People actually, eventually helped him get his trunk onto a trolley and to Platform 9, while talking to him in loud, simple words.
He made it to the Hogwarts Express on time, and, from the various looks of horror, wasn't welcome to any compartment, and someone had made off with his trunk while he was still carrying things onto the train in carrier bags. He had three carrier bags of stuff and his owl, and kept shuffling them down, until he found an empty compartment and let himself in.
Things were going to be difficult, but Harry was used to things being difficult. He was also used to his magic lashing out if people tried to grab hold of him, and had little fear of other people. He had his wand and his owl and she was still fond of him. She was worth the cupboard being as cramped as it was.
He spent his time trying to make his wand work and reading his two textbooks, now he actually had them and they weren't locked away.
The trolley witch left after Harry shook his head. He didn't want to deal with getting money out one-handed, all the awkwardness. He'd rather go hungry. It wasn't as if he wasn't used to it.
"Excuse me, have you seen a toad— oh, sorry. Wrong compartment." The frizzy-haired girl went red and hurried away.
The boy that was with her stared a moment, then was dragged off.
A somewhat familiar blond boy with two big goons looked in and left, saying "What was that? Not anything human... some prank..."
A voice told him to get changed into school uniform. Harry had a robe and pulled it on over his existing clothes. No tie.
He left Hedwig, with one last head-scratch and stumped off to see if Hogwarts would be any better than Little Whinging. He doubted it.
On the way up to the castle, Harry was slower than the rest. Hagrid picked him up and ended up thrown away, bouncing down the stairs, much to everyone's alarm.
"Just a bit o' accidental magic, yeh'll grow out of it," Hagrid said cheerfully, from the bottom of the stairs. He climbed back up, stiffly. "Yeh'll get up when yeh do, I reckon. I'll tell Professor McGonagall."
Harry nodded and kept on going up the stairs while more nimble children went ahead and eventually out of sight entirely.

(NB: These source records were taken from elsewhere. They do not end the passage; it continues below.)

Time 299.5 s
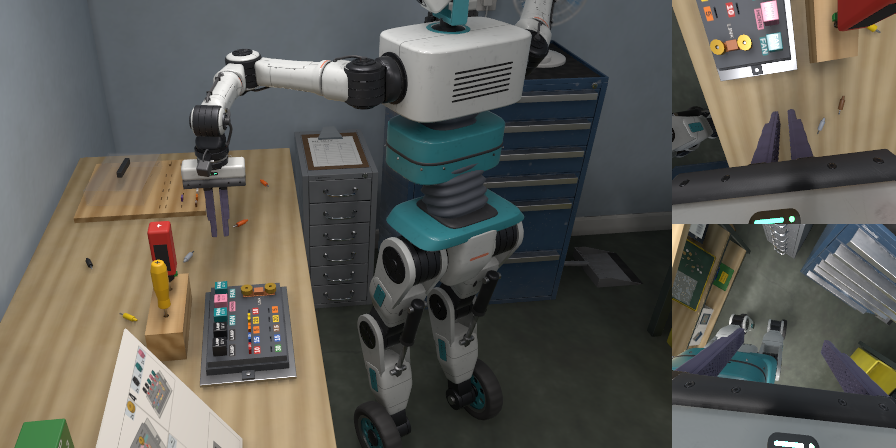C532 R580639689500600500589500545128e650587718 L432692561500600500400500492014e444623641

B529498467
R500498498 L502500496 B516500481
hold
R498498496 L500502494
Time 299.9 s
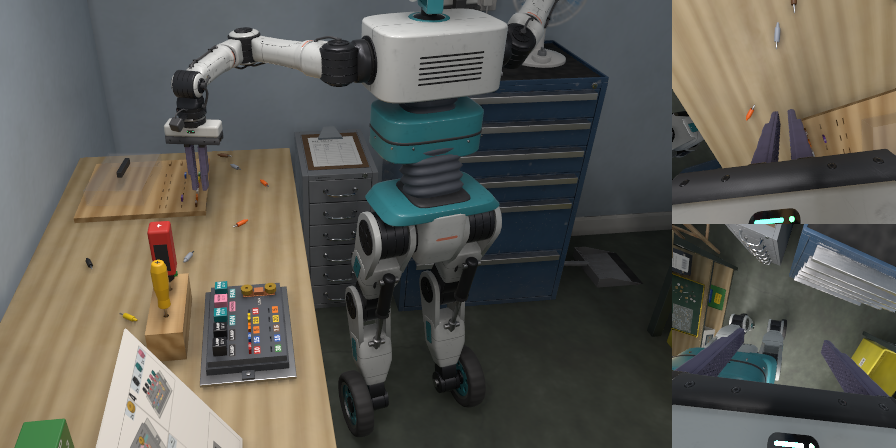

"Whatever that is, it shouldn't be allowed at a school," someone was complaining. "Probably some half-goblin abomination that fool Dumbledore let in..."
There were protests at those words that faded as well.
Harry kept climbing. One step, then another, then another. Once he was powerful, he'd show them all. For now, magic was his guardian and protector, even from someone as big as Hagrid.
Big and tough. Vernon wouldn't have bounced like that. He'd have spent weeks in a plaster cast.
Big and tough and very friendly. Hagrid had cast no blame, at all, on Harry himself.
So now Harry had two people he liked and one wasn't even an owl and could talk.